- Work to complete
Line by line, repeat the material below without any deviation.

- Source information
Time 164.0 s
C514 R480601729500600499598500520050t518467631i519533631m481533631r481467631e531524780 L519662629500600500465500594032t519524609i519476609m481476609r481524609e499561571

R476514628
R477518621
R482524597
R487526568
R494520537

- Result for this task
Time 164.0 s
C514 R480601729500600499598500520050t518467631i519533631m481533631r481467631e531524780 L519662629500600500465500594032t519524609i519476609m481476609r481524609e499561571

R476514628
R477518621
R482524597
R487526568
R494520537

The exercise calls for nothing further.